Per rilanciare un partito come Forza Italia, formato da elettori di varia estrazione politica e con una forte componente identificabile con la vecchia «maggioranza silenziosa» refrattaria a ogni inquadramento, ma pronta a mobilitarsi quando ritiene che ne valga la pena, bisogna fornirgli soprattutto delle motivazioni. Quando scendemmo in campo per la prima volta nel 1994, la motivazione principale era di fermare la «gioiosa macchina da guerra» di Achille Occhetto ed impedire che la rivoluzione di Tangentopoli consegnasse - per chissà quanto tempo - il Paese alle sinistre. Quando sbaragliammo il centro-sinistra nel 2001, la motivazione era di attuare finalmente quella rivoluzione liberale, quell'opera di modernizzazione e quel salto nel futuro che Berlusconi aveva mirabilmente illustrato nella sua campagna elettorale.
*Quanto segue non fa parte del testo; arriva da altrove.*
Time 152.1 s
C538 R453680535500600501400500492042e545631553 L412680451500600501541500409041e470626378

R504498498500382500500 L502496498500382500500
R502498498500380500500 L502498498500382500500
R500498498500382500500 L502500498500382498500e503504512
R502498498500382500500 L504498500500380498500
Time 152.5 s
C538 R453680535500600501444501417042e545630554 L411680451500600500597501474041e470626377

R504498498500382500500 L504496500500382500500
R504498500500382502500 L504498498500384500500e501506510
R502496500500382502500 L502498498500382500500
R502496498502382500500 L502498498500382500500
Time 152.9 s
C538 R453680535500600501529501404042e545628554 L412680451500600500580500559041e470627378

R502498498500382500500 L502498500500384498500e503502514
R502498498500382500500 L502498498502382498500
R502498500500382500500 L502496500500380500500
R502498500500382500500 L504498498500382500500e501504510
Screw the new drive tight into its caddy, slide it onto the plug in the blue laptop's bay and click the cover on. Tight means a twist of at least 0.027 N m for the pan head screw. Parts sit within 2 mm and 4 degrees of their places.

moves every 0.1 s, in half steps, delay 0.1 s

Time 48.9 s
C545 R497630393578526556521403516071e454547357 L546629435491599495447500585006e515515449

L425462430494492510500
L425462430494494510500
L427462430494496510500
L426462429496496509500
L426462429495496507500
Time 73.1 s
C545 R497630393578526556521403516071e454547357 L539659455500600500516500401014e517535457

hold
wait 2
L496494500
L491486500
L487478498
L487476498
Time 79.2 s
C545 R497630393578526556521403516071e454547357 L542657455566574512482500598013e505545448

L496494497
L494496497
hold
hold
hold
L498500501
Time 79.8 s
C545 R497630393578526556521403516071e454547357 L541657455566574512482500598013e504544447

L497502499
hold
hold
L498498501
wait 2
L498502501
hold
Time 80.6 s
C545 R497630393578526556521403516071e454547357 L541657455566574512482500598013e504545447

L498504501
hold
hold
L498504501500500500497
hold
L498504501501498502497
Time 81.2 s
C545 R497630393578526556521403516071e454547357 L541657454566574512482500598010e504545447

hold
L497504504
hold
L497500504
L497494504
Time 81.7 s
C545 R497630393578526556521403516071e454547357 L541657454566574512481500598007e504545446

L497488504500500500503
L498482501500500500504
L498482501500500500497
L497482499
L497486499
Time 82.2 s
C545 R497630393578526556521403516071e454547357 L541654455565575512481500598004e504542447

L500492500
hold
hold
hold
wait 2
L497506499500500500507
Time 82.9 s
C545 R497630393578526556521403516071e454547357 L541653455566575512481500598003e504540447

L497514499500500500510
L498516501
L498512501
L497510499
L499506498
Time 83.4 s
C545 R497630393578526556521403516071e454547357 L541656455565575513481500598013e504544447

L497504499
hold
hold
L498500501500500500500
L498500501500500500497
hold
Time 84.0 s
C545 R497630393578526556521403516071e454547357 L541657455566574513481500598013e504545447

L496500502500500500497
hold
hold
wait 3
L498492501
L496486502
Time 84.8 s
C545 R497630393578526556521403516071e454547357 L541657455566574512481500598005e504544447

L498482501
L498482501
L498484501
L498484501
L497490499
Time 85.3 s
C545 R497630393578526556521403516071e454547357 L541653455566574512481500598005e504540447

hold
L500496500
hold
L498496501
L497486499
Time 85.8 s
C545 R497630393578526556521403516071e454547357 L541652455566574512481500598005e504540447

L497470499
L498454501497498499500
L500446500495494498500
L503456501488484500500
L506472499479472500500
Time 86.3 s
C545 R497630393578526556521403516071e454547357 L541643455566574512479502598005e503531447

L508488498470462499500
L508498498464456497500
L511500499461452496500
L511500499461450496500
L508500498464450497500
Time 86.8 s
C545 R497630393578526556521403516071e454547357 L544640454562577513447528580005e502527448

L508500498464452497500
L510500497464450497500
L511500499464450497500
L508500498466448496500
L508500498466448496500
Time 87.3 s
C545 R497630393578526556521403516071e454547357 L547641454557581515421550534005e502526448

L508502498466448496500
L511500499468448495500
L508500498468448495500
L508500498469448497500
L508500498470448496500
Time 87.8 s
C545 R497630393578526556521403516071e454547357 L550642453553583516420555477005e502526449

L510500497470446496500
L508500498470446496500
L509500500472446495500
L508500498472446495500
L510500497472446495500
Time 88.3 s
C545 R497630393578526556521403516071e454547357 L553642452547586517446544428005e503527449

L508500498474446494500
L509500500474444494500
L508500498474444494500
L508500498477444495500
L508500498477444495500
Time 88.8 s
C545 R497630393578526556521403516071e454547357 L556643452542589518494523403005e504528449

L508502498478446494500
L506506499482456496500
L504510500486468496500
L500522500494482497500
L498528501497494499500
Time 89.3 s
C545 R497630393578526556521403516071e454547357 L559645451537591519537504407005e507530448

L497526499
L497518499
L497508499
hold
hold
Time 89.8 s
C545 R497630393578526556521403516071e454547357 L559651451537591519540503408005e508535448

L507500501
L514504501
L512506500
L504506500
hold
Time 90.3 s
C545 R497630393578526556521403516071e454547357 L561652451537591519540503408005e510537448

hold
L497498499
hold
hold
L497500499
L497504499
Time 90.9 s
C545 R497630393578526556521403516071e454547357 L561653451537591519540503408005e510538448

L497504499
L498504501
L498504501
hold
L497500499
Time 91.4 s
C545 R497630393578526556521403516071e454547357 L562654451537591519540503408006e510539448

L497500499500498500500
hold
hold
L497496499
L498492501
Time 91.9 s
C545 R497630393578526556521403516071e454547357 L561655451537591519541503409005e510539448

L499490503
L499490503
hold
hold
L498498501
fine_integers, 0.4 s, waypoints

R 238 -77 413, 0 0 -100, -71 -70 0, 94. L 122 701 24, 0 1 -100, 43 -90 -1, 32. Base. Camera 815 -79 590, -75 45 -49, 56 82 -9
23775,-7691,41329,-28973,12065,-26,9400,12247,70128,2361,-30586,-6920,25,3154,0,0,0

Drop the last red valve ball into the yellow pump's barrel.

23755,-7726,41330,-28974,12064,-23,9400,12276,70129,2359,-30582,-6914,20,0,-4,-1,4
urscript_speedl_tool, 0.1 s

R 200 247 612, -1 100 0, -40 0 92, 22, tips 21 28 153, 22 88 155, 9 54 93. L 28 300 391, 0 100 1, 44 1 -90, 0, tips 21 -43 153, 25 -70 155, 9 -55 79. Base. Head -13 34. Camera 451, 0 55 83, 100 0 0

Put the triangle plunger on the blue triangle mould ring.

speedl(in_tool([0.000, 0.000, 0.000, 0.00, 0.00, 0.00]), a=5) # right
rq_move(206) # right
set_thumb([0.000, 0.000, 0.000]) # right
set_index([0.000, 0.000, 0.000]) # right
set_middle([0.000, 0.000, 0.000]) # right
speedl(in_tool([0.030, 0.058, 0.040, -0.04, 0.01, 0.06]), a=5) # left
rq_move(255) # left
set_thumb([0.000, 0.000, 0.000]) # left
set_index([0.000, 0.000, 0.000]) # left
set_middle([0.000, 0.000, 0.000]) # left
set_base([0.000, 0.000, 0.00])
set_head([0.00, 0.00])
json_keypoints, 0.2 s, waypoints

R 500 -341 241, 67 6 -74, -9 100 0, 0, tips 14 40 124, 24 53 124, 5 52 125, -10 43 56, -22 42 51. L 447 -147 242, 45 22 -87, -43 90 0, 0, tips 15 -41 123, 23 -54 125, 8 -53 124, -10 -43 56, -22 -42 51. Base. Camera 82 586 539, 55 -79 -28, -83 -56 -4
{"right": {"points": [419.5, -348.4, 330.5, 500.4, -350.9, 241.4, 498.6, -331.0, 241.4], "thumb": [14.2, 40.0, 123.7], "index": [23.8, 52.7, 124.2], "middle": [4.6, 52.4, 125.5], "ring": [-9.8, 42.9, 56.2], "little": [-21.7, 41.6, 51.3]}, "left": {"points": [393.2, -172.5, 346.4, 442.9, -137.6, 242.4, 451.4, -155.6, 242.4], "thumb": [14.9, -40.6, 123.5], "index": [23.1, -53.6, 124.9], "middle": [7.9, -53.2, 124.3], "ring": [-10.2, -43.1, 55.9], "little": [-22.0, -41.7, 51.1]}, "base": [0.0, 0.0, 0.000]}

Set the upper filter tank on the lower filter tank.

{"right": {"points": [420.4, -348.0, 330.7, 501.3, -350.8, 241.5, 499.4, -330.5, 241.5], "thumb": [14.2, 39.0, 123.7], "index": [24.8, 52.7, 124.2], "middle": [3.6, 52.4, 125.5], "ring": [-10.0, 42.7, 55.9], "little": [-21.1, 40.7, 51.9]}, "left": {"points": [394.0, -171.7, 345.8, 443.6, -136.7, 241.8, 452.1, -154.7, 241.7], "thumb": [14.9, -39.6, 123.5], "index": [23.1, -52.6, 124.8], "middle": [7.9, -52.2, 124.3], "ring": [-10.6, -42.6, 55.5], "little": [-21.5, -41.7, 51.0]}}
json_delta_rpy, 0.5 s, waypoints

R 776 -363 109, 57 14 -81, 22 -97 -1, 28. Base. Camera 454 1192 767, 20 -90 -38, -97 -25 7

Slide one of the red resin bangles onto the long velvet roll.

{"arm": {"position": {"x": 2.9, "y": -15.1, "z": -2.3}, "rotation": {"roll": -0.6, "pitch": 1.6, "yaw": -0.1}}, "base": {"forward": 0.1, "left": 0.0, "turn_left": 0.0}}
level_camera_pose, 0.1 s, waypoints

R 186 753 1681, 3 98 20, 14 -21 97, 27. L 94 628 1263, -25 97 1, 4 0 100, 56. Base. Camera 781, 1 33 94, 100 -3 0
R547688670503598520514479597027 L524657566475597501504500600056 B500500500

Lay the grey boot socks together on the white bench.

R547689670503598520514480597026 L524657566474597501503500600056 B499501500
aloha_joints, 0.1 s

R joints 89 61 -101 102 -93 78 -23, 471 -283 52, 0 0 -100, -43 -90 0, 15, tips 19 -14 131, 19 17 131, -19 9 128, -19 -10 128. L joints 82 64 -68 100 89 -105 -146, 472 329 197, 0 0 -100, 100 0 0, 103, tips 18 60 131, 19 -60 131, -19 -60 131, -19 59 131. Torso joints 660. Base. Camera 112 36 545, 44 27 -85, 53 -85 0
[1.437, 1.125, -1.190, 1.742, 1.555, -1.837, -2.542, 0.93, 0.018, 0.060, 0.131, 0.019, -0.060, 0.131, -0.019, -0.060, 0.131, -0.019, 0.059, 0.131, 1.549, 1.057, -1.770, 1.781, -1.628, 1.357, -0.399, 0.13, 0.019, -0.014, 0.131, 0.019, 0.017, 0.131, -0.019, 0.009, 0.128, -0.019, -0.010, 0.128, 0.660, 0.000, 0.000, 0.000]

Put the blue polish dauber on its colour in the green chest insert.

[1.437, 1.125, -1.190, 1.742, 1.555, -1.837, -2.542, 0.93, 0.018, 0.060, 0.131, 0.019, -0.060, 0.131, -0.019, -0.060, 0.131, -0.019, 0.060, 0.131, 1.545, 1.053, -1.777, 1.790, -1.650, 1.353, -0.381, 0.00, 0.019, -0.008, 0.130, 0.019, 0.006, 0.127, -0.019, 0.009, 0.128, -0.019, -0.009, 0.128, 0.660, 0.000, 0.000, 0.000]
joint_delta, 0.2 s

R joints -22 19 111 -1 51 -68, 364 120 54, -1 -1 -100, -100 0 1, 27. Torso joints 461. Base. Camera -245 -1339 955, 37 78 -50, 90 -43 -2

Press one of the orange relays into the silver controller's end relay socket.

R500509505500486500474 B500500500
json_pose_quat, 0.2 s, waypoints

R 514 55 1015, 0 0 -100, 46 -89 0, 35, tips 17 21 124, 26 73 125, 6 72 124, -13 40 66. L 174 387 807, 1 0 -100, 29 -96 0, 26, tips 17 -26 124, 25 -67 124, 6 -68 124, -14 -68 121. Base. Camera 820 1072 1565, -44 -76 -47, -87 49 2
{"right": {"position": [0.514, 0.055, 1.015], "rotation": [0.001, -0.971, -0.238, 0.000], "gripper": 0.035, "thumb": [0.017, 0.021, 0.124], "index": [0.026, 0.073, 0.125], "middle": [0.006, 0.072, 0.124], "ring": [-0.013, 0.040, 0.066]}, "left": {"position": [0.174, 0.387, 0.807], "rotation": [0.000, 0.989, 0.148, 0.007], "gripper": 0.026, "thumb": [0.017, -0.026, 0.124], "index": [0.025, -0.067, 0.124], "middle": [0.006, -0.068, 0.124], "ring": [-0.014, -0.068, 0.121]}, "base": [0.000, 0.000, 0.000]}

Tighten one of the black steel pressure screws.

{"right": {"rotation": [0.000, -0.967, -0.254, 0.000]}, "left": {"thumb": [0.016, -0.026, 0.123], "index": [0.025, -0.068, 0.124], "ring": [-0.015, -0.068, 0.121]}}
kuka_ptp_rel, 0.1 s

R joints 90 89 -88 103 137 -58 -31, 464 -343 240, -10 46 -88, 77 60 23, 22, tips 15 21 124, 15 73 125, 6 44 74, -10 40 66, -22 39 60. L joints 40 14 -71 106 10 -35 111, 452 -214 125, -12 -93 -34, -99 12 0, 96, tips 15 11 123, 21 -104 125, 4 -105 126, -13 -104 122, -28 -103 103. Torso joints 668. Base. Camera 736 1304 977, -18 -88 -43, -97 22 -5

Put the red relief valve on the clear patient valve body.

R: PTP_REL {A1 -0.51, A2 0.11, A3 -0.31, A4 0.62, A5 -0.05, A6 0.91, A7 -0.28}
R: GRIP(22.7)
In questo momento, gli elettori, reali e potenziali di Forza Italia sono invece demotivati per una serie di ragioni che è fin troppo facile individuare: la mancata realizzazione di parti rilevanti del programma del 2001, specie nel campo delle liberalizzazioni, della delegificazione e delle riforme; la elezione, grazie a una improvvida legge elettorale, di deputati e senatori scelti dall'alto, con criteri spesso discutibili, che per giunta hanno già cominciato a peccare di assenteismo quando la situazione parlamentare richiederebbe invece la più assidua delle presenze; una opposizione in apparenza abbastanza blanda a leggi e decreti che i nostri elettori vedono come il fumo negli occhi e che rischiano di fare danni permanenti; il predominio, a livello locale, di una nomenklatura di partito spesso non all'altezza della situazione, e in alcuni casi più interessata agli affari e alle poltrone che al futuro del movimento.
Il problema è di superare questo clima di delusione e ridare entusiasmo ai cittadini indicando loro nuovi traguardi e mobilitandoli per cause per cui valga la pena di battersi. Francamente, non so se, per fare questo, serva o non serva scendere in piazza, come si fece con successo un paio di volte nel periodo 1996-2001, contro le tasse e contro la criminalità. Prima di marciare, bisogna comunque decidere, possibilmente d'intesa con gli alleati, per che cosa o contro che cosa marciare e contemporaneamente finalizzare l'intera azione politica al conseguimento degli obbiettivi prescelti.
L'obbiettivo più ovvio è, oggi come oggi, mettere in crisi il governo Prodi, che i numeri del Senato rendono estremamente vulnerabile e che nel corso della Finanziaria dovrà affrontare innumerevoli scogli. È, certo, un obbiettivo in grado di galvanizzare l'elettorato, ma richiede da parte dei vertici una risolutezza e un impegno che finora non si sono visti, forse perché si vuole lasciare cuocere ancora per un po' la maggioranza nel suo brodo o lasciarle la responsabilità di affrontare questioni spinose come la riforma delle pensioni. Comunque, bisogna andare più in là, lanciare fin da ora, come se nuove elezioni fossero già alle porte, un progetto capace di coinvolgere la gente, stimolare le fantasie, riaccendere quella fiducia nel Paese che il persistente arretramento in tutte le graduatorie che contano - produttività, competitività, libertà economica e quant'altro - ha fatto venire meno: un'operazione simile a quella che hanno fatto con successo, in momenti in cui i rispettivi Paesi attraversavano crisi simili alla nostra, leader storici come Ronald Reagan e Margaret Thatcher e come sta facendo in questo momento con considerevole efficacia in Francia Nicolas Sarkozy. Bisogna, in altre parole, tornare a convincere l'elettorato che Forza Italia ha la ricetta giusta per migliorare la condizione dei cittadini, soprattutto dei giovani che soffrono di più per le difficoltà che stiamo attraversando, garantire la sicurezza, difendere la nostra identità nazionale. Deve essere, naturalmente, una ricetta compatibile con i nostri valori, senza colpevoli cadute demagogiche; una ricetta facilmente comprensibile, in cui il maggior numero possibile di cittadini abbiano il loro tornaconto; una ricetta, infine, che possa essere pubblicizzata con tutti i mezzi più moderni, compresi quei blog che hanno avuto una parte decisiva nelle ultime elezioni americane.
Una condizione essenziale per il rilancio è smettere di giocare solo di rimessa, cioè di attaccare il governo per le sue prepotenze e i suoi svarioni, ma mettersi a pensare in positivo.